The 7.5 tonne tanker, which was converted from a standard truck and can run on hydrogen or diesel, is set to hit roads this year, delivering major emissions reductions for Yorkshire Water
Low emissions vehicle company ULEMCo has produced what is believed to be the world's first hydrogen-fuelled water tanker in partnership with Yorkshire Water.
The Liverpool-based company announced yesterday that the 7.5 tonne tanker, which was converted from a standard truck and can run on hydrogen or diesel fuel, would be put to work by the utility later this month.
It explained that it opted for the 'dual fuel' approach in order to encourage fleet managers to embrace low carbon operations more quickly.

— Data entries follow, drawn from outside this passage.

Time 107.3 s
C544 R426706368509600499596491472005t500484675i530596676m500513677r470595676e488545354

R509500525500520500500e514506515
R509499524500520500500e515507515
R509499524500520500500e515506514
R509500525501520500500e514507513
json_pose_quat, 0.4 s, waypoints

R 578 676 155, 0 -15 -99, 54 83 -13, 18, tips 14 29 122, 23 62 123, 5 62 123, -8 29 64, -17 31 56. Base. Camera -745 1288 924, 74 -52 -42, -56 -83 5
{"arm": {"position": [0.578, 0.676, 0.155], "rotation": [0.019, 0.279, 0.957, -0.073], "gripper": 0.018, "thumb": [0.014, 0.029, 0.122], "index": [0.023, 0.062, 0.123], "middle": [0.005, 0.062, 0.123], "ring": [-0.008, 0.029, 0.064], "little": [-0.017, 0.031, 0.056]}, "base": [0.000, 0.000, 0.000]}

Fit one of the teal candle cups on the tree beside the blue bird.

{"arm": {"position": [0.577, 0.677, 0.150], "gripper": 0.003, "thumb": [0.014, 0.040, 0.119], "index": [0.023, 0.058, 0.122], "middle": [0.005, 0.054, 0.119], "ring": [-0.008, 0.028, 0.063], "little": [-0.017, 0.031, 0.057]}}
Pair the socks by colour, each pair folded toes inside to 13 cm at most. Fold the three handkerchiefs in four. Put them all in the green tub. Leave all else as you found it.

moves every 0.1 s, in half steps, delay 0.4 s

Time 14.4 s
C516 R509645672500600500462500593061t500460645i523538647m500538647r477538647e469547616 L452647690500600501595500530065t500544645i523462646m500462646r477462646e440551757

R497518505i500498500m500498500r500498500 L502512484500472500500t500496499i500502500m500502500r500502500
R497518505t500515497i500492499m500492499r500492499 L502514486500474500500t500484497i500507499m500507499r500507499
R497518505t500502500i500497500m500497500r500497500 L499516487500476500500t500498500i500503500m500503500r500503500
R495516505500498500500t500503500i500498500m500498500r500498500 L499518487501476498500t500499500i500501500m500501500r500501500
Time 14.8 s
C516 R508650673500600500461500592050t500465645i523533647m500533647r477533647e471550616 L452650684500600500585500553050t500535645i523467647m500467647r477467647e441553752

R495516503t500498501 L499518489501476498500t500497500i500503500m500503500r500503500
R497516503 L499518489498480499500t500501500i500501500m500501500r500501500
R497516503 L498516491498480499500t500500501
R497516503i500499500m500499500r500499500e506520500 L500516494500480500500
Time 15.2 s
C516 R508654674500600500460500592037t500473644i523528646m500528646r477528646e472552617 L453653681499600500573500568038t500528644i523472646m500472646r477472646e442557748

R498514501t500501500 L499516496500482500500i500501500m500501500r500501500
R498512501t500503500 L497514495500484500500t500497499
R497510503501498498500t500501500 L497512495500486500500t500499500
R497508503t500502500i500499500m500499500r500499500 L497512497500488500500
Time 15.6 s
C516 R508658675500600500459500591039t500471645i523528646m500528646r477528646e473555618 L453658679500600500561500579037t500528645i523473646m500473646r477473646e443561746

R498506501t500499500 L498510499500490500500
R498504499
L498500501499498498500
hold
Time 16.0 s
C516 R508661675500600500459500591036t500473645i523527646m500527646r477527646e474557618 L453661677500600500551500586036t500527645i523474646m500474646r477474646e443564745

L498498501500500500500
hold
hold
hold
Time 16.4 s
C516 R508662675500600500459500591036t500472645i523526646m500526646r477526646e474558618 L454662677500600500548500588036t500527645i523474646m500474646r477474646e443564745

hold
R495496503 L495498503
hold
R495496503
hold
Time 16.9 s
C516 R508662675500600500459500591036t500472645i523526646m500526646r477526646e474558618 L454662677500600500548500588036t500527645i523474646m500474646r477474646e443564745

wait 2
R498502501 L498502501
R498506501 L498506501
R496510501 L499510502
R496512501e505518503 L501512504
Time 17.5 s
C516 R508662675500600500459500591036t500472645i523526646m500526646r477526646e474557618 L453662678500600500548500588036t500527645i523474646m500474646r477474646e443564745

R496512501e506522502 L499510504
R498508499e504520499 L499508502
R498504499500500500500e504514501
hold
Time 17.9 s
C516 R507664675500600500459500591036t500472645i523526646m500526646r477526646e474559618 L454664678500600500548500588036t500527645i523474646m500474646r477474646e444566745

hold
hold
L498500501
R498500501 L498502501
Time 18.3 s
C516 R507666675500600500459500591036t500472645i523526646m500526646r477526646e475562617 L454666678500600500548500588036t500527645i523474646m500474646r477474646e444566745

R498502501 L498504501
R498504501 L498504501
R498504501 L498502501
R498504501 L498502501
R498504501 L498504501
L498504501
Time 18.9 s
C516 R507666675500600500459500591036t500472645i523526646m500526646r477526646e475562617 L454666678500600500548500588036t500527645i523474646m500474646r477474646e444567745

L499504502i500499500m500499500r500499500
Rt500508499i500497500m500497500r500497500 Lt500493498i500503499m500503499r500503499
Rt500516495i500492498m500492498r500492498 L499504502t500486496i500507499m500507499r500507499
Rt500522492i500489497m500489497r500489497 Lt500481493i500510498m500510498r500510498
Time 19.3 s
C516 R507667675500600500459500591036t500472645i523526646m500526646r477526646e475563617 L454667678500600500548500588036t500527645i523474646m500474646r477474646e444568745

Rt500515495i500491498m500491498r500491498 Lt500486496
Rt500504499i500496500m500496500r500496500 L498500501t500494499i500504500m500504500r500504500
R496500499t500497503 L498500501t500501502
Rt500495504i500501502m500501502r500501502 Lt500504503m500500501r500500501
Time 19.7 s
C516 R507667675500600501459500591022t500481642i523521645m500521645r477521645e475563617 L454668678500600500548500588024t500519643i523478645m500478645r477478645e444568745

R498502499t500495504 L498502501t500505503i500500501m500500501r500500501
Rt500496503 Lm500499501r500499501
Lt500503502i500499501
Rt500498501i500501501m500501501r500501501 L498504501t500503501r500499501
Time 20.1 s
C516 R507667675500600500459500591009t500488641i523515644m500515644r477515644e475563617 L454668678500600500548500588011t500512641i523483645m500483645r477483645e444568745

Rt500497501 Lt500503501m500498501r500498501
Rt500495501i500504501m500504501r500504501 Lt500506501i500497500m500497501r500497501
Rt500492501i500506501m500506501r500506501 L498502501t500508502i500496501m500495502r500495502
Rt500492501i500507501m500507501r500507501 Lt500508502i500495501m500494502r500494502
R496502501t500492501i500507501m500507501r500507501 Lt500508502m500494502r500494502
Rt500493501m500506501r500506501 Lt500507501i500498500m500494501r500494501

"The water vehicle is an ideal application for hydrogen dual fuel operation," ULEMCo managing director Amanda Lyne said. "It will deliver a one-third reduction in carbon emissions, [which is] so important especially in built-up areas."
Carbon emissions will be further reduced if the vehicle is refuelled at a green hydrogen fuelling station run by ITM Power in Sheffield, the company said. Green hydrogen is produced using renewable energy, whereas other forms of hydrogen are produced using fossil fuels.
Specialist vehicles, such as those deployed by utilities, are good candidates for early adoption of hydrogen fuels, ULEMCo argued, given that they typically operate in restricted areas and do not necessarily require a national network of refuelling stations to be in place.
Yorkshire Water said its new hydrogen-powered water tanker was an important milestone in its broader plans to decarbonise its fleet and reduce its carbon emissions to net zero by the end of the decade.
David Hibbs, transport general manager for Yorkshire Water, said: "We're really looking forward to getting our new hydrogen tanker on the roads - to have the first of its kind in the industry is really exciting and just goes to show that we are committed to reducing our carbon output, willing to invest in innovations and change the way we work in Yorkshire Water to do so."
Hibbs added that the utility was exploring further fleet decarbonisation strategies, including introducing electric vehicles and piloting the use of compressed natural gas and hydrogen-powered vehicles.